To get the look I wanted, I had to delve into portions of Emacs I’ve never seen before, but to remove the borders/continuation markers between the two buffers at the bottom (one showing the songs and the other the clock), I had to:

(set-face-foreground 'vertical-border "black")
(set-display-table-slot standard-display-table 0 ?\ ))

There you go.

Useful Consumer Review

My wifi saga has been long and painful. Using a single AP, no matter how monstrous, just hasn’t worked in this flat: I’d get miserable bandwidth whenever not within two meters of the AP, and some parts of the flat got no coverage at all no matter where I put it. I guess wifi doesn’t like brick walls?

So I tried mesh setups, and that helped: I got coverage in the entire flat, but bandwidth was miserable. I mean, like 5Mbps and stuff. The last iteration was with Ubiquiti Amplifi, and I could probably have lived with the miserable bandwidth, but a bigger problem was that is was unstable: It required rebooting from time to time to force the units talk to each other again.

But! Earlier this year I finally put in some VLAN switches so that I could watch Netflix. (It totally makes sense.) So now I could install a real multi-AP wifi network where the nodes communicate with each other over cables, like god intended.

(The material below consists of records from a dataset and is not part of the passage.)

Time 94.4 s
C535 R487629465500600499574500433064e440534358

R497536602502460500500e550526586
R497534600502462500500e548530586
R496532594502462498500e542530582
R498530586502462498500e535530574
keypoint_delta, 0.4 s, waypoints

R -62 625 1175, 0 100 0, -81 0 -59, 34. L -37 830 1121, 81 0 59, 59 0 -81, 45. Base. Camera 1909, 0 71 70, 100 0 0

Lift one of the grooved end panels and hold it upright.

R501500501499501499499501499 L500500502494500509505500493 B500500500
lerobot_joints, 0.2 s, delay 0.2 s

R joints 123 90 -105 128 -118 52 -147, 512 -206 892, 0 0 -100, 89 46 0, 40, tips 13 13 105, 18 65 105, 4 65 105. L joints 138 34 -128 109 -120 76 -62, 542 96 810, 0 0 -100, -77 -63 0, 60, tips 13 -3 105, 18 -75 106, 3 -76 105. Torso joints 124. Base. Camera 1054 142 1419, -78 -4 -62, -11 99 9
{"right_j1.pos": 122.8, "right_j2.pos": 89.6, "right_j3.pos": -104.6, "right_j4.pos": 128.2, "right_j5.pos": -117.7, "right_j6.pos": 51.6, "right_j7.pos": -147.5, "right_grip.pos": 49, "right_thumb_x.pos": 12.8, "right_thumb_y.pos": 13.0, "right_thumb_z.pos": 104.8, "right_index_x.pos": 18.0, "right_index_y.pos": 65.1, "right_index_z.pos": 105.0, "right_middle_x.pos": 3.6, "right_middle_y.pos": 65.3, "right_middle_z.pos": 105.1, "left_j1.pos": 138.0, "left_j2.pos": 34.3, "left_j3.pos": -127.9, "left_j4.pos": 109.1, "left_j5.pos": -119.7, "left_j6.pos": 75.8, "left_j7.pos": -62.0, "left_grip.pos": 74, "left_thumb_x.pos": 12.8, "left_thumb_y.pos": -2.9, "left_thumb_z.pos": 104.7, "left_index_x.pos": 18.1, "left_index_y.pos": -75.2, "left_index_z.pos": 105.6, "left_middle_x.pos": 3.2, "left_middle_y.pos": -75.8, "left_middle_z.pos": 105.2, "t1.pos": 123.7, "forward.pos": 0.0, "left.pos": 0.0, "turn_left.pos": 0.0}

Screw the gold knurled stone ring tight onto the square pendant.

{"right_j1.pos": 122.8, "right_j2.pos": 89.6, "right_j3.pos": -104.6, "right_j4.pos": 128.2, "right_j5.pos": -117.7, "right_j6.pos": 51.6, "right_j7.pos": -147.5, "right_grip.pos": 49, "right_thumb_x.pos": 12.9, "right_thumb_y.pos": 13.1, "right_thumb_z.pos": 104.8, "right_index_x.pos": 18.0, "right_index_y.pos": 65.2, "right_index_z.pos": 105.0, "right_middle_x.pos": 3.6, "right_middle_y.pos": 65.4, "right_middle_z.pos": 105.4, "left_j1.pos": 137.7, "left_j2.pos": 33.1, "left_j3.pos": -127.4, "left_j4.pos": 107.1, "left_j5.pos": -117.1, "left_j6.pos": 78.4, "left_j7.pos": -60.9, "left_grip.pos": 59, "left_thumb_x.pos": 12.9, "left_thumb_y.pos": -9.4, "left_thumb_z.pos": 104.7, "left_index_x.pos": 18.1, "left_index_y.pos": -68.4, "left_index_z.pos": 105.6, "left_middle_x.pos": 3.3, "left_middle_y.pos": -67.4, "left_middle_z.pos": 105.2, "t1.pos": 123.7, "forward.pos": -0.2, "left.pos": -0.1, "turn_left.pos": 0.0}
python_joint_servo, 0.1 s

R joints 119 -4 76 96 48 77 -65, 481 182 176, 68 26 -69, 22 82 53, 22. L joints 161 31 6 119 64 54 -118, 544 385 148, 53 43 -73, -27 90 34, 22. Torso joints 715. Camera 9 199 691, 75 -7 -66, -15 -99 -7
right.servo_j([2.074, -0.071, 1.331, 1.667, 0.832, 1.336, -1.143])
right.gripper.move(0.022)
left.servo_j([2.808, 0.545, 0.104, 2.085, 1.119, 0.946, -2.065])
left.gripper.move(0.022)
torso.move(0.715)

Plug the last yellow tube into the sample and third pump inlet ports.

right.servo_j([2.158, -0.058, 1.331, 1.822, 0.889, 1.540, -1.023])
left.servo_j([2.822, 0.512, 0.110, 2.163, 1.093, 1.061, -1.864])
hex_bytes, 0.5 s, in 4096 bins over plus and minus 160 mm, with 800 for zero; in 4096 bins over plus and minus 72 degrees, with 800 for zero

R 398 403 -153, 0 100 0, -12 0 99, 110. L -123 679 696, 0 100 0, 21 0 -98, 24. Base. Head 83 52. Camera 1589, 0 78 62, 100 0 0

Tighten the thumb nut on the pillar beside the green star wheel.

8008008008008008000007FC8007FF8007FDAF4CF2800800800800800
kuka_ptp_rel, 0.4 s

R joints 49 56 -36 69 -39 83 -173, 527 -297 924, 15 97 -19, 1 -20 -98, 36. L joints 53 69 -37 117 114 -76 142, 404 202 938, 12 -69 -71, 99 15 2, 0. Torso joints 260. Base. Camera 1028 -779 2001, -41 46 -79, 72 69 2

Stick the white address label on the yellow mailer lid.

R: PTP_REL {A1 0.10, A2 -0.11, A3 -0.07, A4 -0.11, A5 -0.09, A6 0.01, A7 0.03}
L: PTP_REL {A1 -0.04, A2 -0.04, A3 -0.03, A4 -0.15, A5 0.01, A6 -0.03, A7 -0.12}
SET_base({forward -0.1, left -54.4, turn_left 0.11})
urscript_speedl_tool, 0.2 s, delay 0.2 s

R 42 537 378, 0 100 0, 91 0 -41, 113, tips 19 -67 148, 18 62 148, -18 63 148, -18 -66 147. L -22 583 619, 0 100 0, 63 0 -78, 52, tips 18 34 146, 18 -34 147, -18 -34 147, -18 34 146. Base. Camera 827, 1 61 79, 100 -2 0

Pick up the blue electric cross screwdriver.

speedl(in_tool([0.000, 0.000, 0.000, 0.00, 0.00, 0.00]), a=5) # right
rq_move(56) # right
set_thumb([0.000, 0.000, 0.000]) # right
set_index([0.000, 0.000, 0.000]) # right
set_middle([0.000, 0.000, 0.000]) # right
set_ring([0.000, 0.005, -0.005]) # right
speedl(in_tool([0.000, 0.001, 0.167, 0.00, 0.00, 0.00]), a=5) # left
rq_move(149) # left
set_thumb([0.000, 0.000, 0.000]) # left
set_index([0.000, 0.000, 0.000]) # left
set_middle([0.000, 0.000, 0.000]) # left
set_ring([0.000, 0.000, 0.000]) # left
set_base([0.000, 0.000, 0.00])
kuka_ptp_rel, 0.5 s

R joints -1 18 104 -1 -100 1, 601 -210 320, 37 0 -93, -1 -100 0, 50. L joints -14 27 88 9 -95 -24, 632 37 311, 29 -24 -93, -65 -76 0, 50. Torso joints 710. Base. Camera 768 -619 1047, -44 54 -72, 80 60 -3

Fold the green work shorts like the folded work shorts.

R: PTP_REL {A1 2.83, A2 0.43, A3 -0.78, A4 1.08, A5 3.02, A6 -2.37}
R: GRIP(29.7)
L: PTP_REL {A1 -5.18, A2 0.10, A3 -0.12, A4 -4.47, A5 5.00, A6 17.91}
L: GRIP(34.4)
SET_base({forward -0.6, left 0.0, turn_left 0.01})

So for a few months now I’ve had Ubiquiti Unifi, and I’m pretty pleased with it. I’ve got three nodes, which gives me complete coverage, and I get like 125Mbps from the couch I’m sitting now.

Setting things up was a breeze once you get past all the strange neologies Ubiquiti uses, calling the controller a “Cloud Key Gen2” and “2.4GHz” for “2G” and calling the APs “devices” and etc etc etc.

And they try to upsell you on switches. All the gadgets are powered over ethernet, which is really handy, but any PoE switch will do.

But it’s been completely stable: Haven’t had to reboot the network even once, which is a first for me with wifi.

Of course, Ubiquiti are asshats, but eh whatevs. I assume that everything on the wifi is unsafe anyway, so I don’t care that much. What I do care about is this:

The APs are extremely sticky. If my laptop is connected to one AP, it’ll stay connected to it, even if it drops to 1 bar and 2.4GHz, and I have to either reconnect on the laptop or in the app. (It’s pretty easy in the app — there’s a “reconnect” menu item that’s quick and speedy.)

One problem with the app, though, is that it usually crashes when you open it.

Details! It’s not like anybody expects a hardware maker to be able to write functioning software.

So I give this thing all the thumbs up, because this is probably as good as it’s going to get, because: Wifi sucks, and it always will.